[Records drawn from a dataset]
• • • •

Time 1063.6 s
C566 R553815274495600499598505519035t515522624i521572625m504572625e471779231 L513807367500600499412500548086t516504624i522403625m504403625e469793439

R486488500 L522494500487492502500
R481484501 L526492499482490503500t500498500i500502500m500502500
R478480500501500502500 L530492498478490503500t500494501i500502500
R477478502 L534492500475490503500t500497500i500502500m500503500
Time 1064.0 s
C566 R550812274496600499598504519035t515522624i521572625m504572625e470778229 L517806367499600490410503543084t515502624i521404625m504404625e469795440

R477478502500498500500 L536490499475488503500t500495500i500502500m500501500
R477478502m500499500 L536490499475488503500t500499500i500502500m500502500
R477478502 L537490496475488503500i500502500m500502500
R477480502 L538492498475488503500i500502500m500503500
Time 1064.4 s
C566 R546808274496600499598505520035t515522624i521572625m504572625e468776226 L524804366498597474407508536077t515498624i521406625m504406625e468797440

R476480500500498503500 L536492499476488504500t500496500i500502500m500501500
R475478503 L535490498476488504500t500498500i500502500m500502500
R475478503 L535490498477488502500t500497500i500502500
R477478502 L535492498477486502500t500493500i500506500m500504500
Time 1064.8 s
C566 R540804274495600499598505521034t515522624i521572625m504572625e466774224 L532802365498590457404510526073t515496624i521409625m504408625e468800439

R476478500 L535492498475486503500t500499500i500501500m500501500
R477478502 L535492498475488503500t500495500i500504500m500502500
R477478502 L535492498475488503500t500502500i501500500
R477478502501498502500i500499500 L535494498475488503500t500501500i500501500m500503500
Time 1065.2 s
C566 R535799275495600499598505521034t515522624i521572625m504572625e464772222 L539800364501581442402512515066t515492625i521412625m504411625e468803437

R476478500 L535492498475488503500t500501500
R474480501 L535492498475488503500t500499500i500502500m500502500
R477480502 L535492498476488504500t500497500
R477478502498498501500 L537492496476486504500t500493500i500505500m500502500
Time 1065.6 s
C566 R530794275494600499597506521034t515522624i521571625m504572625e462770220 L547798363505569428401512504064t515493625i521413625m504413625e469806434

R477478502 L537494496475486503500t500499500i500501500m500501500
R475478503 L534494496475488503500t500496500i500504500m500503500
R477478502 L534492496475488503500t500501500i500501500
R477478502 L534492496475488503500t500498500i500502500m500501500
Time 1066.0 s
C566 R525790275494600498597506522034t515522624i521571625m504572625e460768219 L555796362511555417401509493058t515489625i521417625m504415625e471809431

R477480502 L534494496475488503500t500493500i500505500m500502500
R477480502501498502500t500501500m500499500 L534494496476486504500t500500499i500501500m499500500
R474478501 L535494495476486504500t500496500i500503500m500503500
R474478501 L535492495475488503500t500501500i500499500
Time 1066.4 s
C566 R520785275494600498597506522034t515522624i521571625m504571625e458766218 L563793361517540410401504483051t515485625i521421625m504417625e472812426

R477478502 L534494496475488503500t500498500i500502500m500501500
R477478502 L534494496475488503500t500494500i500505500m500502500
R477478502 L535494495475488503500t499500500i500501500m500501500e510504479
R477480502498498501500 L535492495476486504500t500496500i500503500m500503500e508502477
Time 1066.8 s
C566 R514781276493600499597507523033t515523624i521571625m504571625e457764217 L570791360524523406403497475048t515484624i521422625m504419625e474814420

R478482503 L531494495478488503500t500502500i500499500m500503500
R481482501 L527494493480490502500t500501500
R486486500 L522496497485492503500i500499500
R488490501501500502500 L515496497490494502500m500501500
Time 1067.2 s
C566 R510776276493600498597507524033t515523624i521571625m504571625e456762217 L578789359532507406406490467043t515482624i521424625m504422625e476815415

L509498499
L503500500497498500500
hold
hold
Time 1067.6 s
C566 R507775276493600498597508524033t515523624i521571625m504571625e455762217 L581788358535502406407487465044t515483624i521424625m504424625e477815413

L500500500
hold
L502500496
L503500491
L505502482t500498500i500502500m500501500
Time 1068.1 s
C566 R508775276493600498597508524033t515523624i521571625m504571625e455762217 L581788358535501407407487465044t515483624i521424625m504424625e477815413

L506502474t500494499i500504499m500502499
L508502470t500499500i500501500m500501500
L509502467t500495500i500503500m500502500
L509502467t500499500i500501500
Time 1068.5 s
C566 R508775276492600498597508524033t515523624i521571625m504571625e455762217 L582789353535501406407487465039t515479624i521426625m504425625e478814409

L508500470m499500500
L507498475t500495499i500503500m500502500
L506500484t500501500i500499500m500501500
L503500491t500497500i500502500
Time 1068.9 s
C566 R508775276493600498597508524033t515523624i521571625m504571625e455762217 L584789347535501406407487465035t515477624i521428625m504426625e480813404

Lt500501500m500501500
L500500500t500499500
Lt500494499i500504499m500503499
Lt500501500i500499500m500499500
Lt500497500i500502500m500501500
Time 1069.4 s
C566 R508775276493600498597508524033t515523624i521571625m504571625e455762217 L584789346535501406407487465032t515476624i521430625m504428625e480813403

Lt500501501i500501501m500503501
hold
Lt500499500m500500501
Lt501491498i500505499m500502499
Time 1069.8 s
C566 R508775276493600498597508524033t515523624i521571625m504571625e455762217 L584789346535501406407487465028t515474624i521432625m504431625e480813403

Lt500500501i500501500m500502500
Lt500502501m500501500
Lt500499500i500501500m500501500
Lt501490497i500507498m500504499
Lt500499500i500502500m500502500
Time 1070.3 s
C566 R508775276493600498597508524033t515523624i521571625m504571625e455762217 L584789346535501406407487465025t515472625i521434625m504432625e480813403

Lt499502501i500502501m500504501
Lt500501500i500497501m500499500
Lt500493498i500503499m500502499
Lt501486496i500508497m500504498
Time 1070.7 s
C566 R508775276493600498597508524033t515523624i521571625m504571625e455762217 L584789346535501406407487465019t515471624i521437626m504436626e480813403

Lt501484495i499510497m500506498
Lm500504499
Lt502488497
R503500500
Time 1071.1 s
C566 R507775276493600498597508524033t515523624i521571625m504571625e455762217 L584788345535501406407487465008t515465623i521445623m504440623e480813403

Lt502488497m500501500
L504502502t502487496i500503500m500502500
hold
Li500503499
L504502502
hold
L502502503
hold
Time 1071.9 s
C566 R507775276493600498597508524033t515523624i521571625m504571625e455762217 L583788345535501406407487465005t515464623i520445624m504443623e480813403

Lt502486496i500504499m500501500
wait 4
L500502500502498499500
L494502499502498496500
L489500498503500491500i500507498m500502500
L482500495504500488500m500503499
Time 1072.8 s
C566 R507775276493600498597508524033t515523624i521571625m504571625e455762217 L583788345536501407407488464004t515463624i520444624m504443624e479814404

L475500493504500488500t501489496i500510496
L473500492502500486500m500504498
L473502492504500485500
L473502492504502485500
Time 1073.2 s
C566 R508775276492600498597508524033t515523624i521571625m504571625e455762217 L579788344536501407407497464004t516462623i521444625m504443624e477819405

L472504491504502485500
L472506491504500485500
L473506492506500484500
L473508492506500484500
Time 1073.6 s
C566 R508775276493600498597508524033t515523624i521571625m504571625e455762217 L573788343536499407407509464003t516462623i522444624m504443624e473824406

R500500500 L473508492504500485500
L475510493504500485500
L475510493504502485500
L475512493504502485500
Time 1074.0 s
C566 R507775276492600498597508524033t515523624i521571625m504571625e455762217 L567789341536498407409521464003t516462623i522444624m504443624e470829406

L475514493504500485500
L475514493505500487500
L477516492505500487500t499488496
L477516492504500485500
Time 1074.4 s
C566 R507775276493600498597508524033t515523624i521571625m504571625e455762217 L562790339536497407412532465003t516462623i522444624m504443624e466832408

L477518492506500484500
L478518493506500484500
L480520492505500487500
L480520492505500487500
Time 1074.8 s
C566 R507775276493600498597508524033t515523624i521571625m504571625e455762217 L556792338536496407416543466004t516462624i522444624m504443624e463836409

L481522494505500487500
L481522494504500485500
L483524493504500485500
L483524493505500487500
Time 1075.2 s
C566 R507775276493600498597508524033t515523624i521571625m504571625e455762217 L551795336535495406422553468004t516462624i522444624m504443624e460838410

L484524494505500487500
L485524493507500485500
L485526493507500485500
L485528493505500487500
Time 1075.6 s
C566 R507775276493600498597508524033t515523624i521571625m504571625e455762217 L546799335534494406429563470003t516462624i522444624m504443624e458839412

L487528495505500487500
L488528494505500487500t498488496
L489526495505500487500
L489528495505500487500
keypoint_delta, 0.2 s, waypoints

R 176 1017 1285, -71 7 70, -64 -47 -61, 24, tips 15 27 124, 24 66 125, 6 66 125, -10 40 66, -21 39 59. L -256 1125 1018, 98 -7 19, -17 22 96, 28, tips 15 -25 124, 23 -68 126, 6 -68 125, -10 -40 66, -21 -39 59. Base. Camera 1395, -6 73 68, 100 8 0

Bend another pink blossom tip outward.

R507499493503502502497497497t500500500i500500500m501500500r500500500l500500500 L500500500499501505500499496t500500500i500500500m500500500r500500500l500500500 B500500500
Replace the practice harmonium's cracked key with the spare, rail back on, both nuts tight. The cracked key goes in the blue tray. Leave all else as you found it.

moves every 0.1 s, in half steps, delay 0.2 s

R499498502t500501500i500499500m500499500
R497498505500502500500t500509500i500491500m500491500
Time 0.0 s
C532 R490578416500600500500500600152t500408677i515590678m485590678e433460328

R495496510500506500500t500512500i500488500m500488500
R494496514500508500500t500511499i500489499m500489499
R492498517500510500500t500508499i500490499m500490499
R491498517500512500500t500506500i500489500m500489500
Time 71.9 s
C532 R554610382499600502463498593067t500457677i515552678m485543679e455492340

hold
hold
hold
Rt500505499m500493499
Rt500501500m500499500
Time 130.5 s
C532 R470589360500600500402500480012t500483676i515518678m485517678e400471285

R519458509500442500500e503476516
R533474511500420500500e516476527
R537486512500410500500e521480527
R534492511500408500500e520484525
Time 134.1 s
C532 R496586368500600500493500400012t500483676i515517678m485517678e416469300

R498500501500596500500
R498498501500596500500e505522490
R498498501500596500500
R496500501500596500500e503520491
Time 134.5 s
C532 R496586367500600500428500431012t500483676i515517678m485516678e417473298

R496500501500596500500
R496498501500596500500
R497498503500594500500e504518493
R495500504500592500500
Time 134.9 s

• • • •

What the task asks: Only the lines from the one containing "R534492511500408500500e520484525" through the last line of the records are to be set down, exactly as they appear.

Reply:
R534492511500408500500e520484525
Time 134.1 s
C532 R496586368500600500493500400012t500483676i515517678m485517678e416469300

R498500501500596500500
R498498501500596500500e505522490
R498498501500596500500
R496500501500596500500e503520491
Time 134.5 s
C532 R496586367500600500428500431012t500483676i515517678m485516678e417473298

R496500501500596500500
R496498501500596500500
R497498503500594500500e504518493
R495500504500592500500
Time 134.9 s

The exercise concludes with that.